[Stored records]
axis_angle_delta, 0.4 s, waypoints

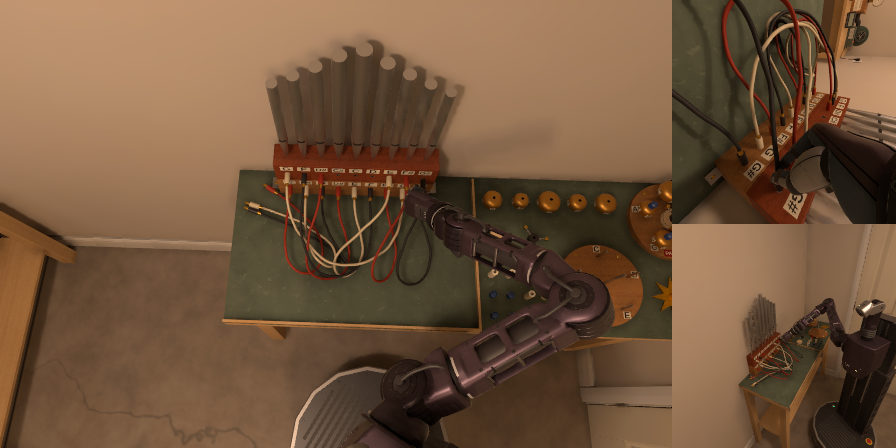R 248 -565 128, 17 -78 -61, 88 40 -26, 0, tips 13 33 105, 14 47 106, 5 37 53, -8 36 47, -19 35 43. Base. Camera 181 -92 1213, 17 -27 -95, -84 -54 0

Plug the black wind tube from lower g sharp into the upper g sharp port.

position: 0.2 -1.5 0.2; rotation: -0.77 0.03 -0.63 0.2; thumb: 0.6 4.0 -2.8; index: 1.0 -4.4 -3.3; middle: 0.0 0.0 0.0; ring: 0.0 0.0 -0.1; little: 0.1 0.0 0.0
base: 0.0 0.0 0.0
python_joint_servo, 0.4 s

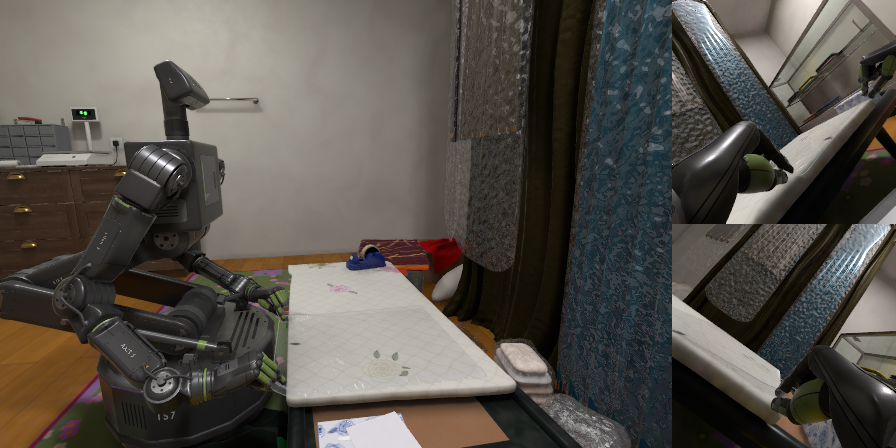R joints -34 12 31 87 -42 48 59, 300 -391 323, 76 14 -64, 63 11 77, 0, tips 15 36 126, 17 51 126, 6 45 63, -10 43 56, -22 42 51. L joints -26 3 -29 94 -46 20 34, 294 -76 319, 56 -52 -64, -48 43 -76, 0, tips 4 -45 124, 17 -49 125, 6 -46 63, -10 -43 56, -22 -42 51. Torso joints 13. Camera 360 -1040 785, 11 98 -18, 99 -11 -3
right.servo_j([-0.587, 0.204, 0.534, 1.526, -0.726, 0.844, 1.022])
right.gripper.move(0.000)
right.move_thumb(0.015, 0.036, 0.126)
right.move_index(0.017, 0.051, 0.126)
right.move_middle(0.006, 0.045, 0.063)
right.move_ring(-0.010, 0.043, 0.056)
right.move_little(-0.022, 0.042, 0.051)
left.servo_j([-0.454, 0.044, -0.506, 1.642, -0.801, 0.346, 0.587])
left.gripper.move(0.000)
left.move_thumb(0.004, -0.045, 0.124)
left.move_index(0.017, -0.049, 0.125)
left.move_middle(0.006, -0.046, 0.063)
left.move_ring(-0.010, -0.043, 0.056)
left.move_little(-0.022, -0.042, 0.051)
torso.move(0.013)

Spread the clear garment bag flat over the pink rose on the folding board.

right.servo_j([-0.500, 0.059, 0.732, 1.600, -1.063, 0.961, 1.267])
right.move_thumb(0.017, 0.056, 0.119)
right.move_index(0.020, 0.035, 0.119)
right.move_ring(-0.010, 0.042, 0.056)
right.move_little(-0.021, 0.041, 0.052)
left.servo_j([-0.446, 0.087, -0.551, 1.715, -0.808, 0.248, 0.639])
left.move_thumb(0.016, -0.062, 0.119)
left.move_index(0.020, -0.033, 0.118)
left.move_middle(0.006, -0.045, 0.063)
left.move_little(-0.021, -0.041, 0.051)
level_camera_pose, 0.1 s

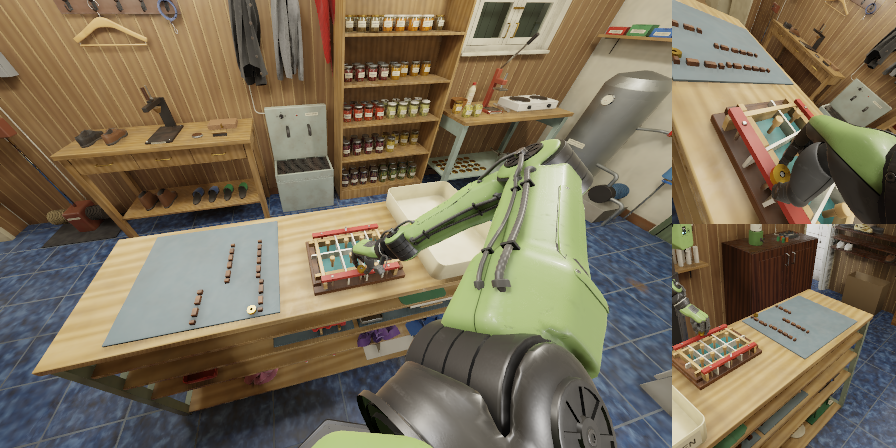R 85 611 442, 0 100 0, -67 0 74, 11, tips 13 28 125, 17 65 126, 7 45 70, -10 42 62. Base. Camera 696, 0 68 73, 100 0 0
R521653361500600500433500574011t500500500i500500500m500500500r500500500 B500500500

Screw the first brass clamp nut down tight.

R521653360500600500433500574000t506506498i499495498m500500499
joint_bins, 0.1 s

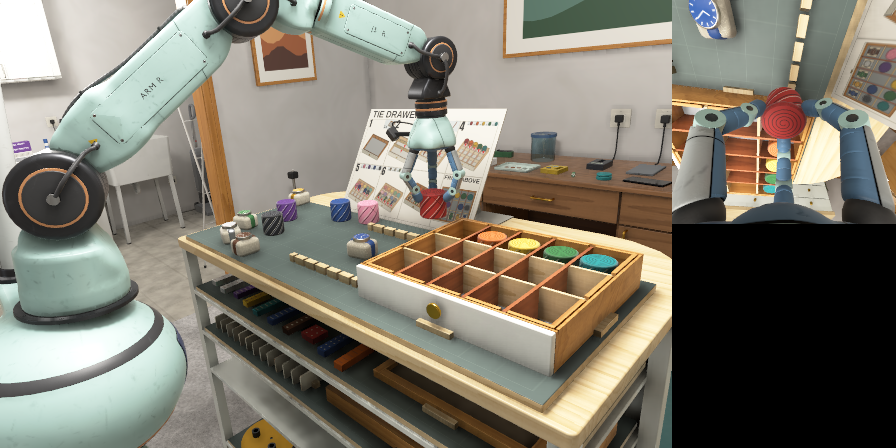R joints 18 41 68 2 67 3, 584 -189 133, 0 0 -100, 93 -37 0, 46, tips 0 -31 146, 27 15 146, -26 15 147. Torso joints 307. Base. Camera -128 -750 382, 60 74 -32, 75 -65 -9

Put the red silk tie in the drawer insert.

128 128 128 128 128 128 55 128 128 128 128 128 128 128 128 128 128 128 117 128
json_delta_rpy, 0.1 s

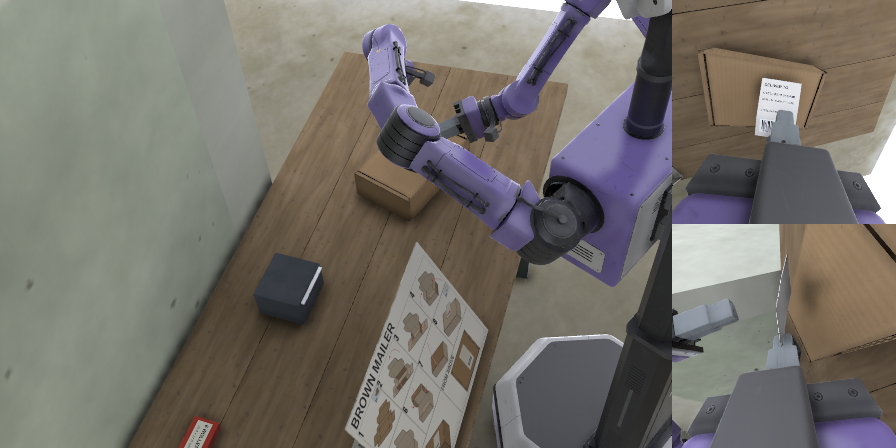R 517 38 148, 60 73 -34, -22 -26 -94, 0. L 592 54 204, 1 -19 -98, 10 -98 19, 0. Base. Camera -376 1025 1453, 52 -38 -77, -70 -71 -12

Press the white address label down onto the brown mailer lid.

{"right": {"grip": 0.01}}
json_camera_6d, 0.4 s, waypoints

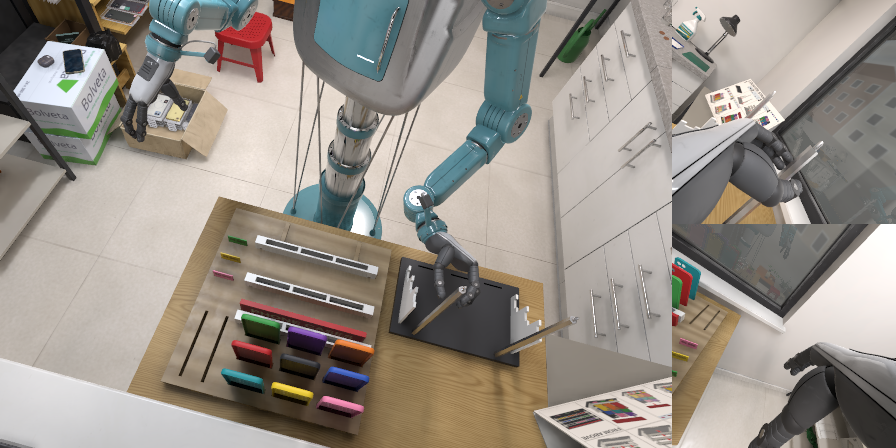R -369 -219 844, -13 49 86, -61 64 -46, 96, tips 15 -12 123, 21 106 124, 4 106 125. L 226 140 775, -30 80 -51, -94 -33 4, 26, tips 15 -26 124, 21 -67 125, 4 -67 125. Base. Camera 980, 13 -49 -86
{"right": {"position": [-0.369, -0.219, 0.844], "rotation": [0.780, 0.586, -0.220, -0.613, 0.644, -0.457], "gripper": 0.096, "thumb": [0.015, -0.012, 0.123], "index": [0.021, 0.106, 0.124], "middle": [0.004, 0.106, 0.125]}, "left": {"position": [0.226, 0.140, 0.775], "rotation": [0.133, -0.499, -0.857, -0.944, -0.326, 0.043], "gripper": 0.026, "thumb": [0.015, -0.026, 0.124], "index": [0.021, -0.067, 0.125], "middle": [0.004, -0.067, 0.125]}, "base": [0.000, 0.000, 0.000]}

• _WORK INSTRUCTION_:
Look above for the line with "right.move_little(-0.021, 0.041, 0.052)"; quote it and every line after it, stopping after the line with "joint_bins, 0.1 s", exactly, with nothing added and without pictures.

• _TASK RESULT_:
right.move_little(-0.021, 0.041, 0.052)
left.servo_j([-0.446, 0.087, -0.551, 1.715, -0.808, 0.248, 0.639])
left.move_thumb(0.016, -0.062, 0.119)
left.move_index(0.020, -0.033, 0.118)
left.move_middle(0.006, -0.045, 0.063)
left.move_little(-0.021, -0.041, 0.051)
level_camera_pose, 0.1 s

R 85 611 442, 0 100 0, -67 0 74, 11, tips 13 28 125, 17 65 126, 7 45 70, -10 42 62. Base. Camera 696, 0 68 73, 100 0 0
R521653361500600500433500574011t500500500i500500500m500500500r500500500 B500500500

Screw the first brass clamp nut down tight.

R521653360500600500433500574000t506506498i499495498m500500499
joint_bins, 0.1 s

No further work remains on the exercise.